Now, a new study has found a connection between the gene mutations and the drug’s effects. According to the research, Iressa blocks a signal in tumor cells that is caused by the gene mutations, and tumors cannot live without the signal. So they end up dying.
“The burning question has been: What is it about the mutations that make the tumors more sensitive to this drug?” says Jeffrey Settleman of Massachusetts General Hospital Cancer Center and Harvard Medical School in Charlestown , who led the study.
Settleman and his colleagues were primarily interested in the gene mutations. These mutations, they found, turn on a strong survival signal that the tumor cells depend on. When a drug such as Iressa inhibits this specific signal, a tumor cell dies.

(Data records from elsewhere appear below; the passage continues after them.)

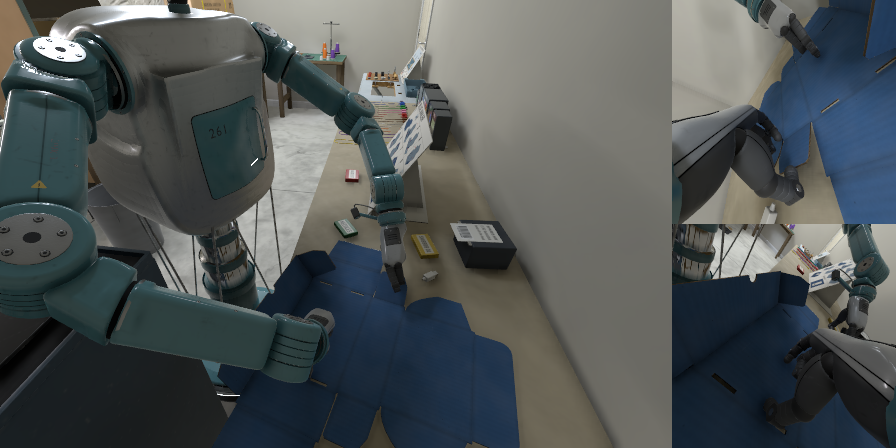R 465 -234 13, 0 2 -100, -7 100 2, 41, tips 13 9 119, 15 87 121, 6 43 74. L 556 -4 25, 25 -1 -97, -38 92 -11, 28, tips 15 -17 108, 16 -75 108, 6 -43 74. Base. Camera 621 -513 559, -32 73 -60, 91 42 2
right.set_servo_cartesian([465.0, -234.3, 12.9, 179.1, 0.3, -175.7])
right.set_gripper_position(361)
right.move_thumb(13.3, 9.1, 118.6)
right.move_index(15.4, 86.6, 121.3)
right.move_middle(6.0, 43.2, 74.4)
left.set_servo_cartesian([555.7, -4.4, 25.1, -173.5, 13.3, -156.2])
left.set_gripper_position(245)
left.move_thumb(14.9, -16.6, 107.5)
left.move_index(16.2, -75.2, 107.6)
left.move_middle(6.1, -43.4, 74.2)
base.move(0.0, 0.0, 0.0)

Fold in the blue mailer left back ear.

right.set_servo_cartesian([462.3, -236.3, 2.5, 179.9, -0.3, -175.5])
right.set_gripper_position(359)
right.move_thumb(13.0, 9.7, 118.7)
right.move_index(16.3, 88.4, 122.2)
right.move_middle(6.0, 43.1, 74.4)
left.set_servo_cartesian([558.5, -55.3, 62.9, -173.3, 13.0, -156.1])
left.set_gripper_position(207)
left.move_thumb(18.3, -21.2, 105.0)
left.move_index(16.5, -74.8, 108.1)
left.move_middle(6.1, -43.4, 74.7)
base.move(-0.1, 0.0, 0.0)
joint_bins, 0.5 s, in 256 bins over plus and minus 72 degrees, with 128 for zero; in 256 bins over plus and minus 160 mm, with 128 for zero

Drugs such as Iressa and Gleevac are part of a relatively new class of drugs that target a specific receptor in tumors called the epidermal growth factor receptor (EGFR). Some patients on these drugs can live months or years longer than expected.
“In a sense, the tumors become dependent or addicted to the signal from the gene mutations,” says Settleman. “Interfering with the signal with Iressa kills the cells rapidly.”
I. Bernard Weinstein of Columbia University in New York City agrees with the findings and says that they provide a clear example of how cancer cells become addicted to a specific signal they then depend on for their survival.
“The broader implication of this research is to then find other tumors and cancers that are also addicted to this pathway and responsive to this drug,” Weinstein says.
The study appears online today in Science.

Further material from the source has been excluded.